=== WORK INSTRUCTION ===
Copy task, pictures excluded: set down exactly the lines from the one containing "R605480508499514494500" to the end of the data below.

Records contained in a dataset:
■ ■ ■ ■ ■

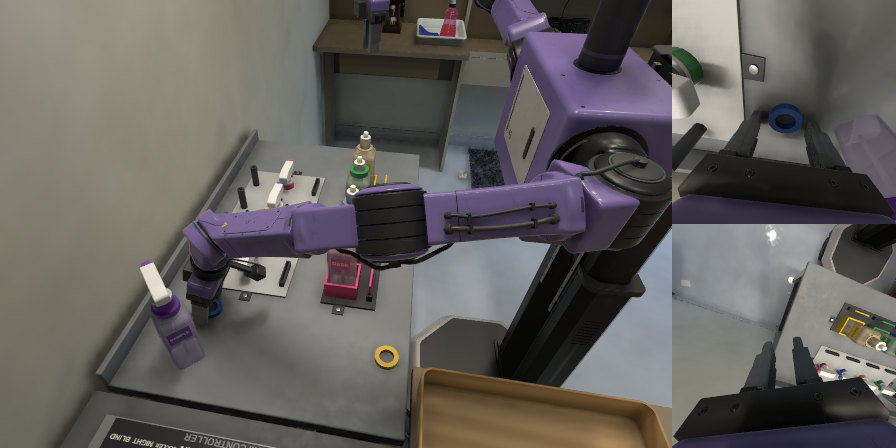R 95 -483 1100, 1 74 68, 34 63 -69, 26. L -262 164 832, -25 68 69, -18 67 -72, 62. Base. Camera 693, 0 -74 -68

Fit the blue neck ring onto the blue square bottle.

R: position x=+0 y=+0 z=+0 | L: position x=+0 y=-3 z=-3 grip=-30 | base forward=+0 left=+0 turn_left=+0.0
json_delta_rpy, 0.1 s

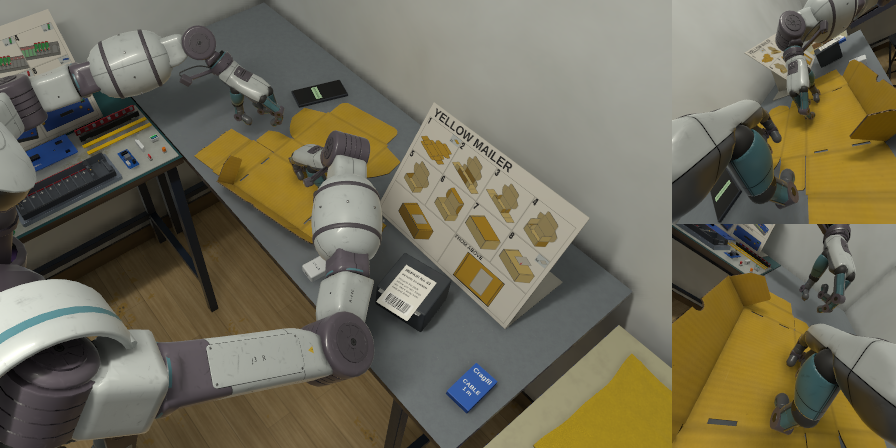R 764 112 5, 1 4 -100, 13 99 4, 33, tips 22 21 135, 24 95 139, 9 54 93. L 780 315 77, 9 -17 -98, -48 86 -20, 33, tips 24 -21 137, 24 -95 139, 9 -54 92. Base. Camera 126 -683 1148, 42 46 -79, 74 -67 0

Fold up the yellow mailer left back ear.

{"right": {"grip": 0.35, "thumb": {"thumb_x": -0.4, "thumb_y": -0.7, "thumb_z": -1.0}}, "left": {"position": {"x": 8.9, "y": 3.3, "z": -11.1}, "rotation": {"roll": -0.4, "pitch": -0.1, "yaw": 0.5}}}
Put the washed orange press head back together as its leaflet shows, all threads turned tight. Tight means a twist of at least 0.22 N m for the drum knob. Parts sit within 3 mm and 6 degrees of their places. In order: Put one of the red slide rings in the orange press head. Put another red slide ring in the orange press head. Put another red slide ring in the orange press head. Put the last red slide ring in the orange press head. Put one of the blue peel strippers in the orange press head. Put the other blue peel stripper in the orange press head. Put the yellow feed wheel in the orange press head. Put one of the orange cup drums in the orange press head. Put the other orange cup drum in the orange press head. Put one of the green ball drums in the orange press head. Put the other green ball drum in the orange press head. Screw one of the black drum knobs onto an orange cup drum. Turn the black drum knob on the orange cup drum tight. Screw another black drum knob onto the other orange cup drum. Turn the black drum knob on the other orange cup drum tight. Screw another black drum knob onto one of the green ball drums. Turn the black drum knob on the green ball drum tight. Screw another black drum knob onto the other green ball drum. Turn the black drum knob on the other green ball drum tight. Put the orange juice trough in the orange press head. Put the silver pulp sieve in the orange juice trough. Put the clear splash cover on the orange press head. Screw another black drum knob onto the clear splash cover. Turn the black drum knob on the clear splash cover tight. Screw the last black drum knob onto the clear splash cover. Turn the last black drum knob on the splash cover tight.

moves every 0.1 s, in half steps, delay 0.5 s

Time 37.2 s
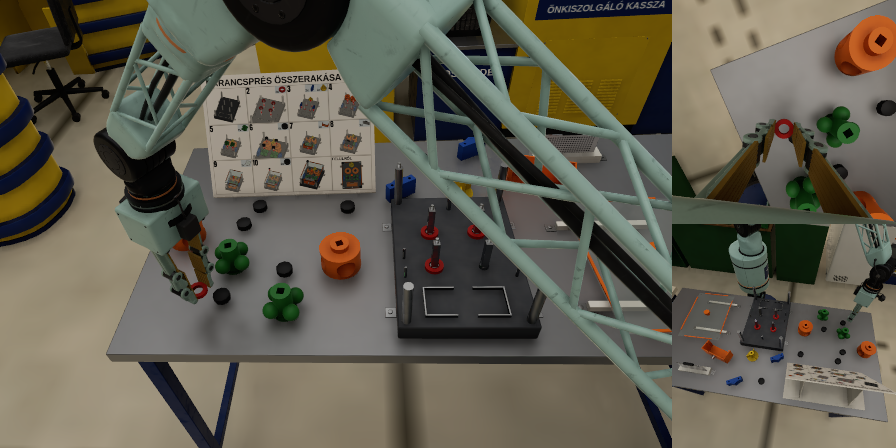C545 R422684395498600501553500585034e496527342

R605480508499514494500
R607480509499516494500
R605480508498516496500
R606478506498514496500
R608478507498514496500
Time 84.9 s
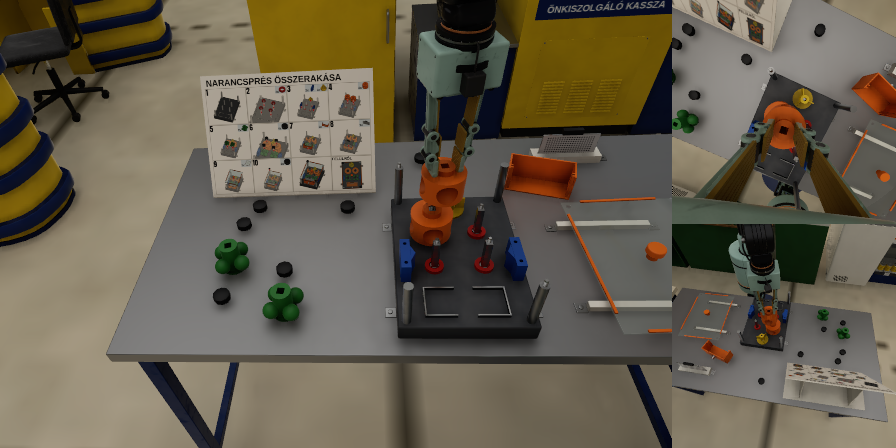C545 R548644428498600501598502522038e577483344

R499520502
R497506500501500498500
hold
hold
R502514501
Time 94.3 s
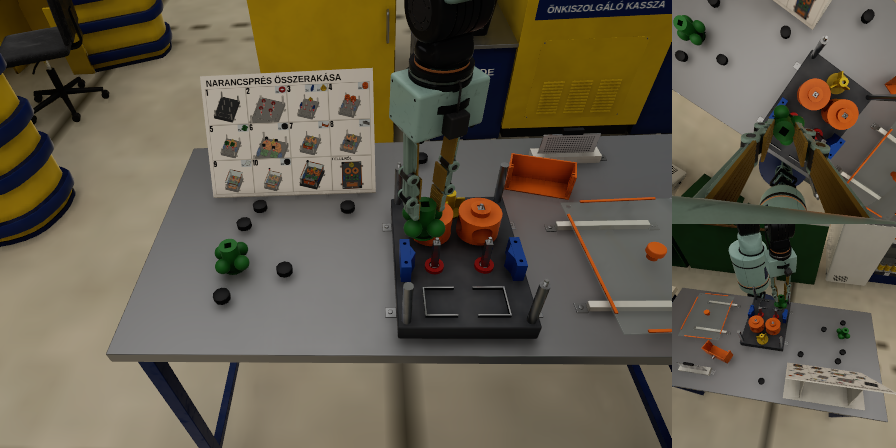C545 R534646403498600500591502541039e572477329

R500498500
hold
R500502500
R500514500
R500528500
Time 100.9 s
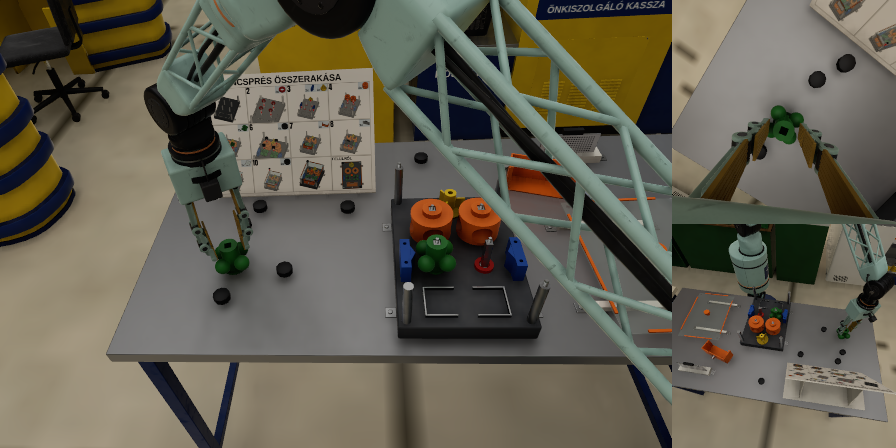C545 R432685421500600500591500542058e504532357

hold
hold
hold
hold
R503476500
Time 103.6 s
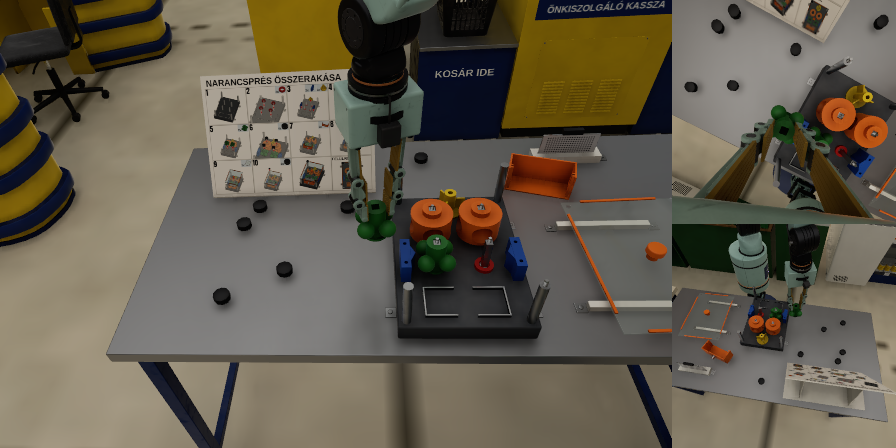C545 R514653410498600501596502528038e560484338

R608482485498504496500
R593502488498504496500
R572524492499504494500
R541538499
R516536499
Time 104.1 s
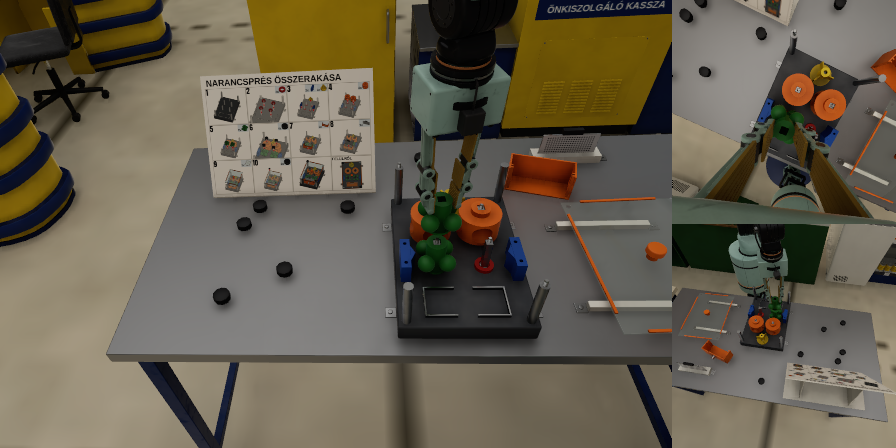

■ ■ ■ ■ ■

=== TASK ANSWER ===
R605480508499514494500
R607480509499516494500
R605480508498516496500
R606478506498514496500
R608478507498514496500
Time 84.9 s
C545 R548644428498600501598502522038e577483344

R499520502
R497506500501500498500
hold
hold
R502514501
Time 94.3 s
C545 R534646403498600500591502541039e572477329

R500498500
hold
R500502500
R500514500
R500528500
Time 100.9 s
C545 R432685421500600500591500542058e504532357

hold
hold
hold
hold
R503476500
Time 103.6 s
C545 R514653410498600501596502528038e560484338

R608482485498504496500
R593502488498504496500
R572524492499504494500
R541538499
R516536499
Time 104.1 s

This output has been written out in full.